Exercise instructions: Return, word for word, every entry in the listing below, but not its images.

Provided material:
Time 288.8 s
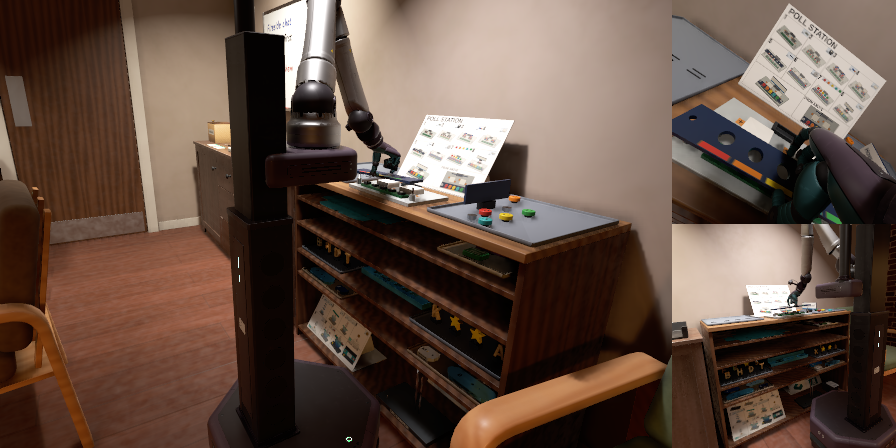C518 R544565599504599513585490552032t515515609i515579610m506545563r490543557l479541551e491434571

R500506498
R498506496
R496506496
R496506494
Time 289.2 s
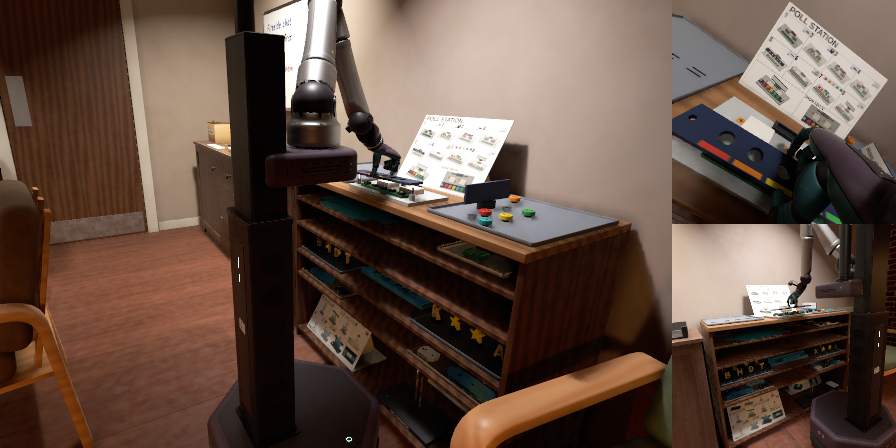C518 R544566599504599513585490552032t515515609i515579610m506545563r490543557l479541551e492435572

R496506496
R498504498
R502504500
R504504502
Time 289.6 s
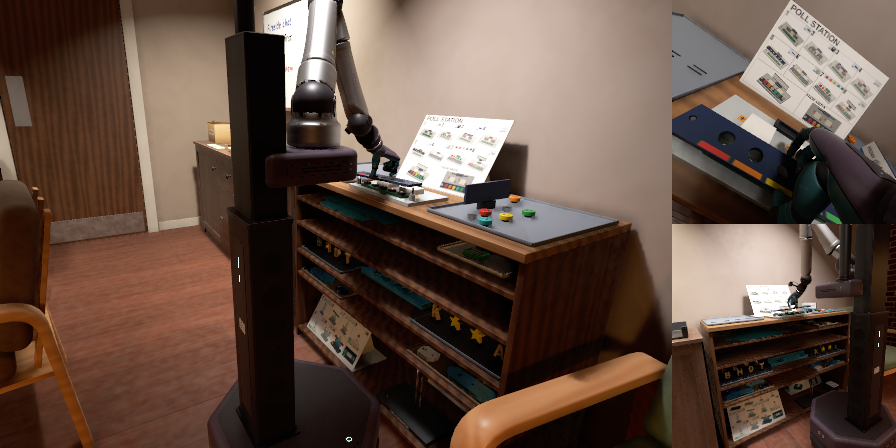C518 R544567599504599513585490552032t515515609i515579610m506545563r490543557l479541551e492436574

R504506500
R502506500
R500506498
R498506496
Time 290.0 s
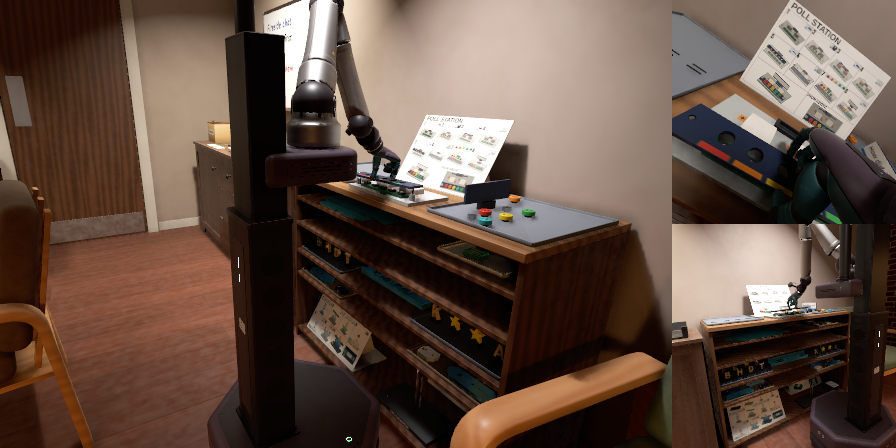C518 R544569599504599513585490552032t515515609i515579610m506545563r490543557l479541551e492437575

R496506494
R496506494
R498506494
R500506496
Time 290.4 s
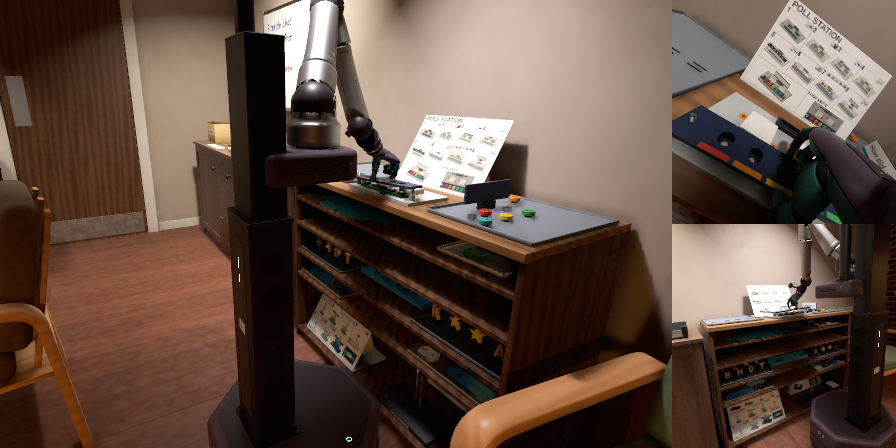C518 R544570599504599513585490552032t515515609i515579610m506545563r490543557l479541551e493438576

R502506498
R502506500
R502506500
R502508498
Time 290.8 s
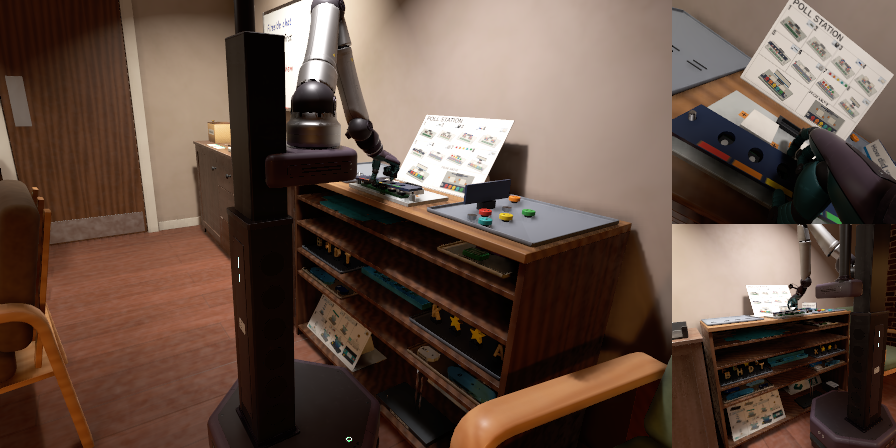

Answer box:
Time 288.8 s
C518 R544565599504599513585490552032t515515609i515579610m506545563r490543557l479541551e491434571

R500506498
R498506496
R496506496
R496506494
Time 289.2 s
C518 R544566599504599513585490552032t515515609i515579610m506545563r490543557l479541551e492435572

R496506496
R498504498
R502504500
R504504502
Time 289.6 s
C518 R544567599504599513585490552032t515515609i515579610m506545563r490543557l479541551e492436574

R504506500
R502506500
R500506498
R498506496
Time 290.0 s
C518 R544569599504599513585490552032t515515609i515579610m506545563r490543557l479541551e492437575

R496506494
R496506494
R498506494
R500506496
Time 290.4 s
C518 R544570599504599513585490552032t515515609i515579610m506545563r490543557l479541551e493438576

R502506498
R502506500
R502506500
R502508498
Time 290.8 s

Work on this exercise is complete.